Analyst: XRP ETFs May Need Up to 1B XRP Each — Big Impact on Supply
Crypto commentator Chad Steingraber reviewed spot XRP funds after their first 30 days and estimated operational minimums for institutional ETFs. He argues each spot XRP fund needs at least 100 million XRP to operate; mid-level funds would require about 1 billion XRP each. If 20 ETFs launch at entry-level, custody needs could reach ~2 billion XRP; at mid-level scale, custody could total ~20 billion XRP. Tokens held in ETF custody are effectively removed from circulating supply, which can tighten liquidity and create upward price pressure. Steingraber emphasizes that custody, compliance, and operational rigor—not just headlines—determine institutional influence. For traders, the analysis suggests spot XRP ETFs could become major liquidity anchors, reshaping price discovery and long-term market structure for XRP.
Bullish
The news points to potentially large amounts of XRP being locked into spot ETFs for operational and custody reasons. Reduced circulating supply from ETF custody tends to tighten liquidity and can exert upward pressure on price, a bullish mechanic. Historical parallels include Bitcoin and Ethereum ETF inflows where significant ETF custody correlated with price appreciation and lower available spot supply.

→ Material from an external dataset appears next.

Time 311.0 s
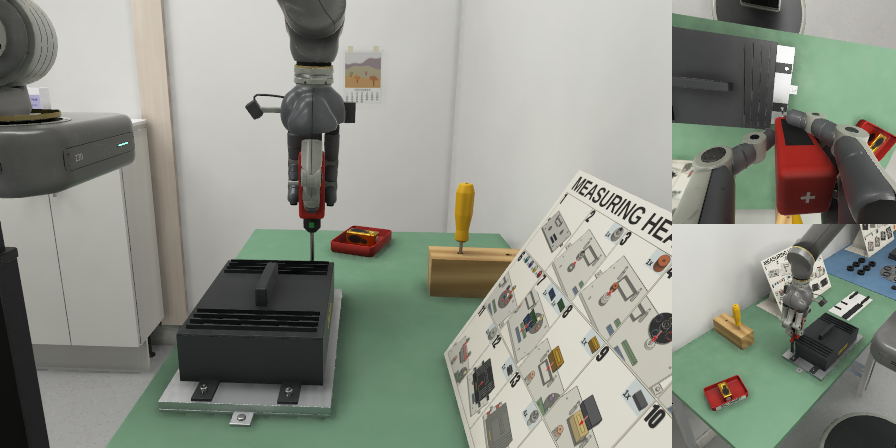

In the short term, announcements and initial ETF flows could spark price volatility and upward moves as markets reprice scarcity; traders may see rapid rallies and increased volatility around fund inflows or allocation reports. In the medium-to-long term, sustained institutional custody can support higher price floors and improved price discovery, since ETFs provide regulated demand and deep-pocketed buyers. However, timing and scale matter: if inflows are smaller than estimated or funds sell into markets, effects could be muted or temporarily bearish. Overall, given the prospect of billions of XRP moving into custody, the net market effect is likely bullish, especially if multiple large ETFs scale toward the 1B-XRP range described.